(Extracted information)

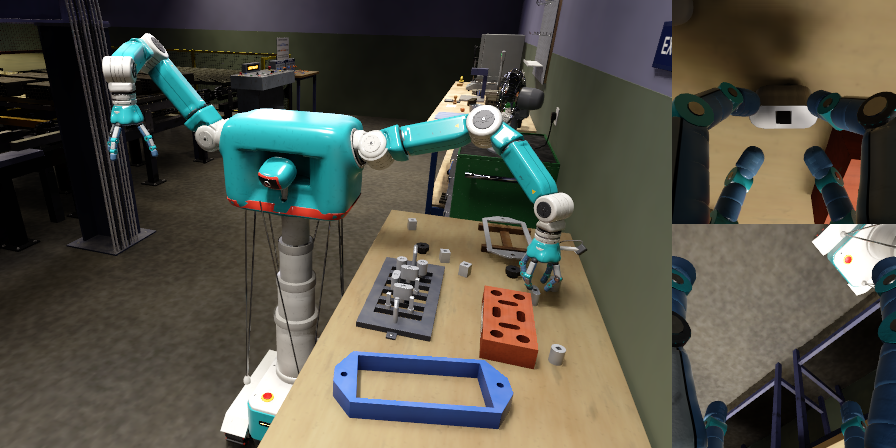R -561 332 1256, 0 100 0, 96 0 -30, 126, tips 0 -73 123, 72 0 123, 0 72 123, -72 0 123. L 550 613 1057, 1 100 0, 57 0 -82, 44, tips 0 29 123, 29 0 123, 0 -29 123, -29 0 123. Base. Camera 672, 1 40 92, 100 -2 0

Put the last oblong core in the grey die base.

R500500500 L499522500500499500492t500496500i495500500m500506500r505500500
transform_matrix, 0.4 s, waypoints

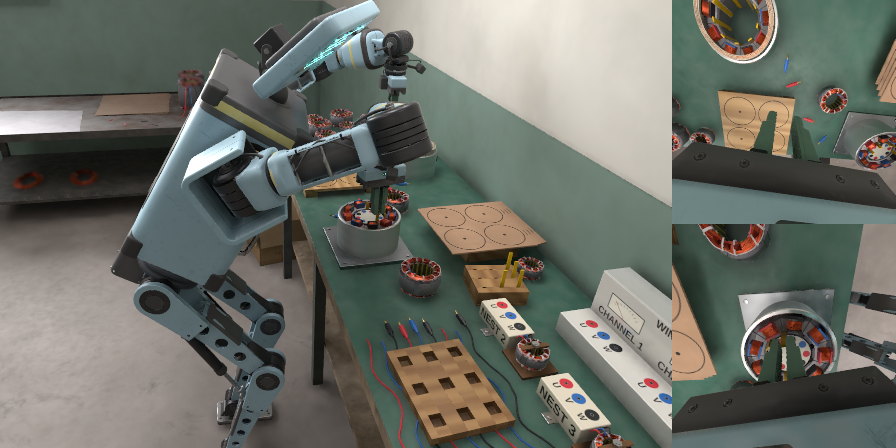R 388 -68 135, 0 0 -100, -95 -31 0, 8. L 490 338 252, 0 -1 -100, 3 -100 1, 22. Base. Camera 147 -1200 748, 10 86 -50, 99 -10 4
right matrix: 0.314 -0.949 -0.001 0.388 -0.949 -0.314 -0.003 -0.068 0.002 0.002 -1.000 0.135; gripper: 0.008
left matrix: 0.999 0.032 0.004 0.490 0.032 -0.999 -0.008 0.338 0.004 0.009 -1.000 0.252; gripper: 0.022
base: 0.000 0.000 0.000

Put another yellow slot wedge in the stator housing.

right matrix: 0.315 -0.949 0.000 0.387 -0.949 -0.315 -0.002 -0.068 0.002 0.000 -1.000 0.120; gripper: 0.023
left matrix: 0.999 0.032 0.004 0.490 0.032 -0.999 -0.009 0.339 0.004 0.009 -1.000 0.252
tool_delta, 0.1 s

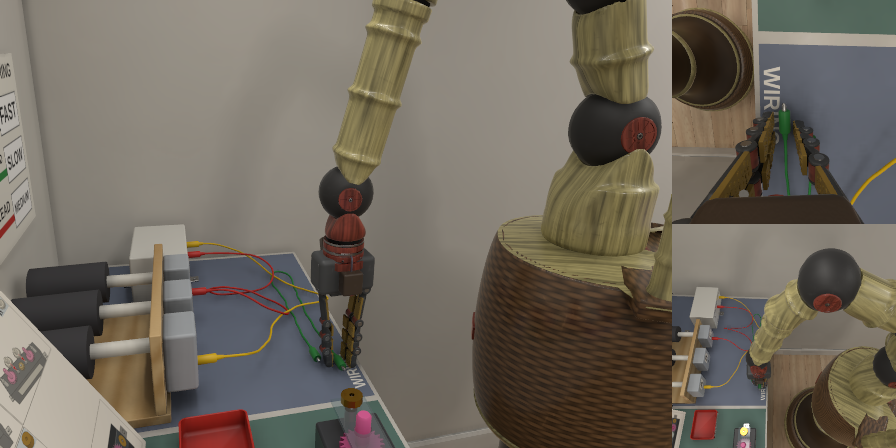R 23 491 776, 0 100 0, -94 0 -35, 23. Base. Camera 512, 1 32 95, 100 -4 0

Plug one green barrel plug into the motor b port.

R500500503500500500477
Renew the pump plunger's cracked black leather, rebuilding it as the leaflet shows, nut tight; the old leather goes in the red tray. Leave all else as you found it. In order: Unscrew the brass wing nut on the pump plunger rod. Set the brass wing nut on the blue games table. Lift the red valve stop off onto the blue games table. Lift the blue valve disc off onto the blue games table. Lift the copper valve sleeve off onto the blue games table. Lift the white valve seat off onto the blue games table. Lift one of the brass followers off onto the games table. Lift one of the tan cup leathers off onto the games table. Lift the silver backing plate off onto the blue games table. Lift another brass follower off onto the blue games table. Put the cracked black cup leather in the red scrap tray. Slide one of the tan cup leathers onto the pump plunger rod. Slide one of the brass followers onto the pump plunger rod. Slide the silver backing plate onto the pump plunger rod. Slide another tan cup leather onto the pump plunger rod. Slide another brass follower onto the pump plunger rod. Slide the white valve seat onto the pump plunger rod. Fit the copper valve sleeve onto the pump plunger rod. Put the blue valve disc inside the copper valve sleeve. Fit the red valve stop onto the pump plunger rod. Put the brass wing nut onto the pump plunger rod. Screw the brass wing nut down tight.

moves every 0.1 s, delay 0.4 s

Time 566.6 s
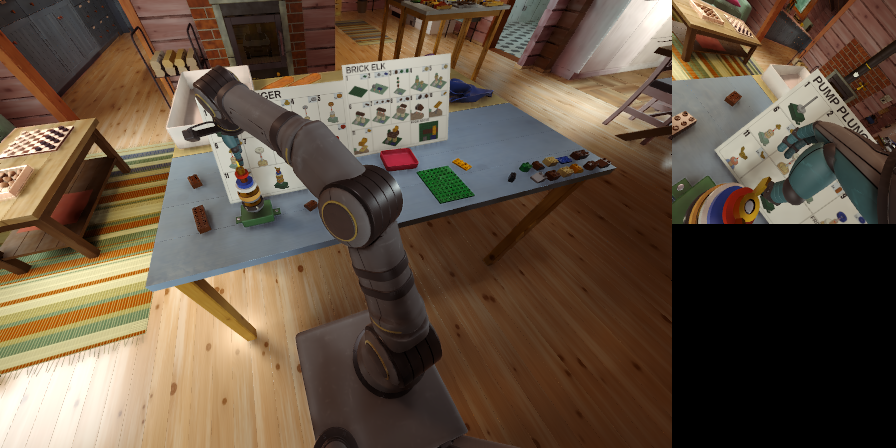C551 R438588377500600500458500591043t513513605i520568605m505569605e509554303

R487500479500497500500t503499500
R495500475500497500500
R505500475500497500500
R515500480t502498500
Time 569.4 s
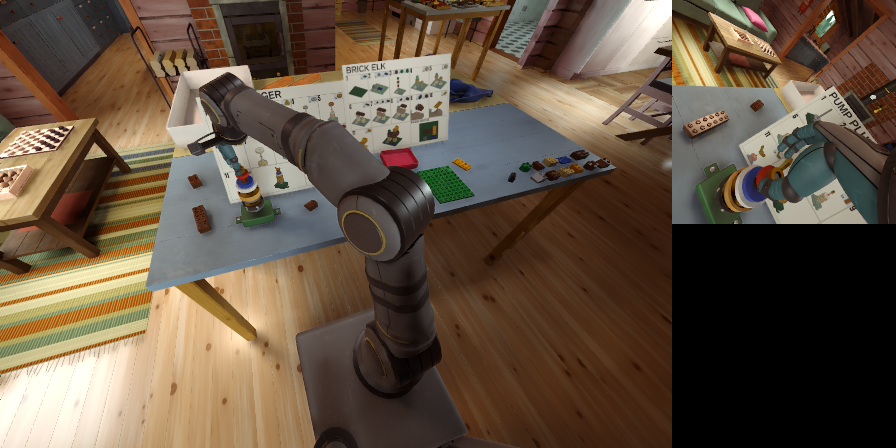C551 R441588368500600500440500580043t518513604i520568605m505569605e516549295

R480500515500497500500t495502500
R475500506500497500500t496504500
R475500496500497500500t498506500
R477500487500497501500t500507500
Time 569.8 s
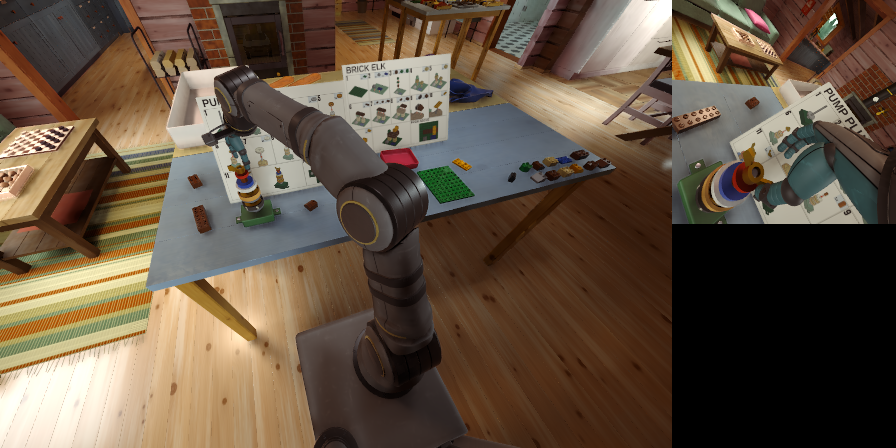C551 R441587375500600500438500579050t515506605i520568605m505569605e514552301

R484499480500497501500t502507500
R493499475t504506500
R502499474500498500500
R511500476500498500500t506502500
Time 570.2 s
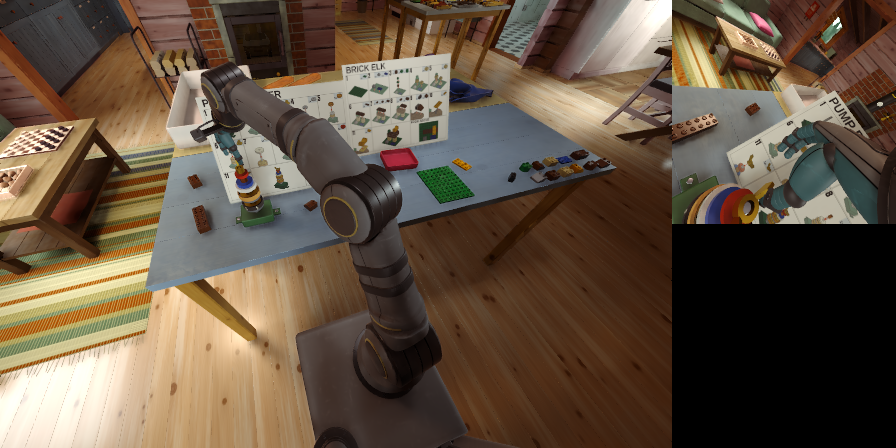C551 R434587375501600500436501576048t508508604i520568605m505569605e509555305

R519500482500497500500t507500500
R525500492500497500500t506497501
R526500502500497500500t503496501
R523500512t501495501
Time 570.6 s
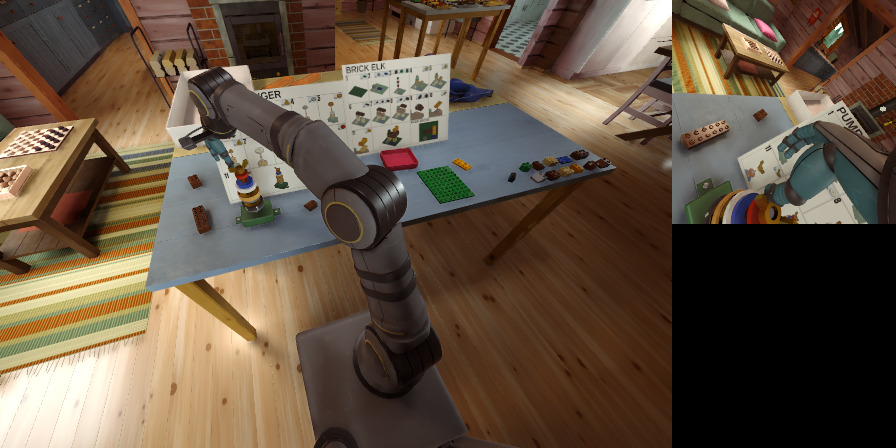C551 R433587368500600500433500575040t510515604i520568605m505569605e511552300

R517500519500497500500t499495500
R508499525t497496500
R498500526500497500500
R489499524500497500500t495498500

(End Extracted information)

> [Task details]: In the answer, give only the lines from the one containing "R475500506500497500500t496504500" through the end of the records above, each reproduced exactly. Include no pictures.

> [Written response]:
R475500506500497500500t496504500
R475500496500497500500t498506500
R477500487500497501500t500507500
Time 569.8 s
C551 R441587375500600500438500579050t515506605i520568605m505569605e514552301

R484499480500497501500t502507500
R493499475t504506500
R502499474500498500500
R511500476500498500500t506502500
Time 570.2 s
C551 R434587375501600500436501576048t508508604i520568605m505569605e509555305

R519500482500497500500t507500500
R525500492500497500500t506497501
R526500502500497500500t503496501
R523500512t501495501
Time 570.6 s
C551 R433587368500600500433500575040t510515604i520568605m505569605e511552300

R517500519500497500500t499495500
R508499525t497496500
R498500526500497500500
R489499524500497500500t495498500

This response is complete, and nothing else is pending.